Quel contatto con la legge della guerra mi parve più terribile della battaglia stessa. La battaglia, infatti, non si disvela mai in tutta la sua ampiezza, la regola che essa ha reso indispensabile ne mette a nudo di un colpo tutto l’orrore. Interrogai il tenente Houdard. Quell’eccellente Gesuita si dava cura di formare in me un uomo e contemporaneamente un ufficiale: «Il soldato che attacca» mi disse «appartiene alla sua missione, al suo dovere, appartiene alla grande battaglia che con stupore vede formarsi, è preda della sua immaginazione e del suo dovere, non può disporre di sé. Parlare con un moribondo lo restituisce a se stesso e decompone la volontà che l’evento aveva generato in lui. Non è più l’uomo di quell’impresa gigantesca. La pietà, la paura, fanno nascere in lui una coscienza e questa coscienza è totalmente dolore. A un uomo che ha da temere solo la morte, non si deve imporre la visione dell’agonia…».

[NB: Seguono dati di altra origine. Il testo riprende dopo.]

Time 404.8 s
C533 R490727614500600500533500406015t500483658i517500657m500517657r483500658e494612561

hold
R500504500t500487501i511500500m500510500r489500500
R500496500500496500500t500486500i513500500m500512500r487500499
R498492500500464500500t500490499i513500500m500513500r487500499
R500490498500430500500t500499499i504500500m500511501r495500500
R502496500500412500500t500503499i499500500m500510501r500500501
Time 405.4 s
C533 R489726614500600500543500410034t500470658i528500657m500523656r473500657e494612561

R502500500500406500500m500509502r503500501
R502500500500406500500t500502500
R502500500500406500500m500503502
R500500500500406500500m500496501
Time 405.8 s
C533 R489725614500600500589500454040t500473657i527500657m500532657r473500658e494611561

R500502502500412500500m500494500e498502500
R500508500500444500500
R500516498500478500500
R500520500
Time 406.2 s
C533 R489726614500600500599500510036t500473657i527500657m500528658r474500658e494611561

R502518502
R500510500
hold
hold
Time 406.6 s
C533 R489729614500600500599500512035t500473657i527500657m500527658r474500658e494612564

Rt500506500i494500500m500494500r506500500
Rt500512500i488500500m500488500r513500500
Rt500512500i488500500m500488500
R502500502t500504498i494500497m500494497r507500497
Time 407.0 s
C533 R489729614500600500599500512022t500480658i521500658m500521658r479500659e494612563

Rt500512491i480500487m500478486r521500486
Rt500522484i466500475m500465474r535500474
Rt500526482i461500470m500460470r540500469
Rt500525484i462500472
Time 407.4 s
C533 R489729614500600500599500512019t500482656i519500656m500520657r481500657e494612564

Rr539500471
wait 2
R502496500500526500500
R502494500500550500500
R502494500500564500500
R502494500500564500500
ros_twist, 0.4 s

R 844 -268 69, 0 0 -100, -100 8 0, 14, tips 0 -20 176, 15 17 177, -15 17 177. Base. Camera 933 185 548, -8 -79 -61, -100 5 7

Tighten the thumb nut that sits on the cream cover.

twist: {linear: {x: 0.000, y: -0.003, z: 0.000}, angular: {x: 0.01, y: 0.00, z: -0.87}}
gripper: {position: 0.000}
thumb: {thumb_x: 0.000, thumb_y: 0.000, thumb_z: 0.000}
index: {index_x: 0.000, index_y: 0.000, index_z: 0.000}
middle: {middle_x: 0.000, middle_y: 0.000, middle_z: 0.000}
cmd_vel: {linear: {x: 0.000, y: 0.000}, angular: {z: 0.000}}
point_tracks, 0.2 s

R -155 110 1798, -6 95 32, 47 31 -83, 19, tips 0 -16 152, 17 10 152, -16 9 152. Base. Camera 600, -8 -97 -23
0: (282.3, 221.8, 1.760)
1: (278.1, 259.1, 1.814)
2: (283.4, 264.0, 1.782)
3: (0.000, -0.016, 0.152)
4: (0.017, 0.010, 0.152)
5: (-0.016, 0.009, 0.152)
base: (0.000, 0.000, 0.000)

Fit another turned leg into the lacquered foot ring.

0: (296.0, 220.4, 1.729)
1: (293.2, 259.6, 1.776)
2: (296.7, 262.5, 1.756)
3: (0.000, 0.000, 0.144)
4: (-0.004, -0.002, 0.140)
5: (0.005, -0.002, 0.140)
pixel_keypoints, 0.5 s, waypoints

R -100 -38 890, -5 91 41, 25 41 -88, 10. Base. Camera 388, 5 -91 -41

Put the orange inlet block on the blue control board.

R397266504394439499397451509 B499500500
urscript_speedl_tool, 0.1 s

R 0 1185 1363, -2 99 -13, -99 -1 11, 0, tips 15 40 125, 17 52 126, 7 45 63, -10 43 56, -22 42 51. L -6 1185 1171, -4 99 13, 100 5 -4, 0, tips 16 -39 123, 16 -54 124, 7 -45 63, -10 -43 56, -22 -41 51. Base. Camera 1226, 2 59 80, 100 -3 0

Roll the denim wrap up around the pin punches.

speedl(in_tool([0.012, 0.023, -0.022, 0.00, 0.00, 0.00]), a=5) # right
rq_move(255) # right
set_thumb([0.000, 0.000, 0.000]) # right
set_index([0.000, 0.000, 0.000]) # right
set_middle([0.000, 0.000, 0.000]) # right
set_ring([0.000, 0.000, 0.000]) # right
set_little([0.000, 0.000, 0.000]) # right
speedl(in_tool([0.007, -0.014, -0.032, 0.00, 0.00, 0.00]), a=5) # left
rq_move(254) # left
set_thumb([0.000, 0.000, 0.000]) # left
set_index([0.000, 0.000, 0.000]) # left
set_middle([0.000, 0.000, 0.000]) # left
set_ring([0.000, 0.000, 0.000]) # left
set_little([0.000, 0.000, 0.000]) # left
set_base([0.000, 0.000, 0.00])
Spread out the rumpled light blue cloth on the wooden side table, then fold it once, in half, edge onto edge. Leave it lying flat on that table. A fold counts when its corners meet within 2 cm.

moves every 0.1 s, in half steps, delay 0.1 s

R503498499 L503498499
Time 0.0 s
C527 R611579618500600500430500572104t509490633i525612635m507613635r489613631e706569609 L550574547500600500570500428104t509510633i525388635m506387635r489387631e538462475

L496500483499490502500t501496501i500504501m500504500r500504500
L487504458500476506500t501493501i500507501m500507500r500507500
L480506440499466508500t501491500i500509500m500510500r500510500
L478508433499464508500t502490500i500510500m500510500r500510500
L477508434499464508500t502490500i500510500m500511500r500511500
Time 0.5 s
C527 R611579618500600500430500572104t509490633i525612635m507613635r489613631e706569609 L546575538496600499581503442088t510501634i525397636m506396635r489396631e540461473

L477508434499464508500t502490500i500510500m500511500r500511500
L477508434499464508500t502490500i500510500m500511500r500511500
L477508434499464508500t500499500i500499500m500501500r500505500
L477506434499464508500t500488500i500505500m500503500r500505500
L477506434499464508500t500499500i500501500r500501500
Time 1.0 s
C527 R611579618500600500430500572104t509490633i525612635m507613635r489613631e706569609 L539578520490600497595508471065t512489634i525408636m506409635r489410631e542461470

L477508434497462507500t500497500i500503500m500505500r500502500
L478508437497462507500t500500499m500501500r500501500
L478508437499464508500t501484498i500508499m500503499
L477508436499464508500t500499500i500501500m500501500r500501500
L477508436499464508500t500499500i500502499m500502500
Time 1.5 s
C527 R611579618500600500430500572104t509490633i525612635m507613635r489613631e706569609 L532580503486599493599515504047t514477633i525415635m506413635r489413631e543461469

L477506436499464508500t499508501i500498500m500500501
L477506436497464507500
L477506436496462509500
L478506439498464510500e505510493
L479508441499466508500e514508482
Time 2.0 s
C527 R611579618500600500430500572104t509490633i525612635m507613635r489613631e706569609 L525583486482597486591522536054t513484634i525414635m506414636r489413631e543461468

L’attacco ebbe luogo. Terribile! È in quell’occasione che ho ottenuto la medaglia al valor militare e che il tenente Houdard è diventato capitano. Avevo eseguito i suoi ordini, senza difficoltà. I soldati, probabilmente preoccupati di conservare intatte le loro forze, evitavano il contatto con i feriti. In seguito, molte volte, in Belgio, in Lorena, a Verdun, ho osservato lo stesso fenomeno.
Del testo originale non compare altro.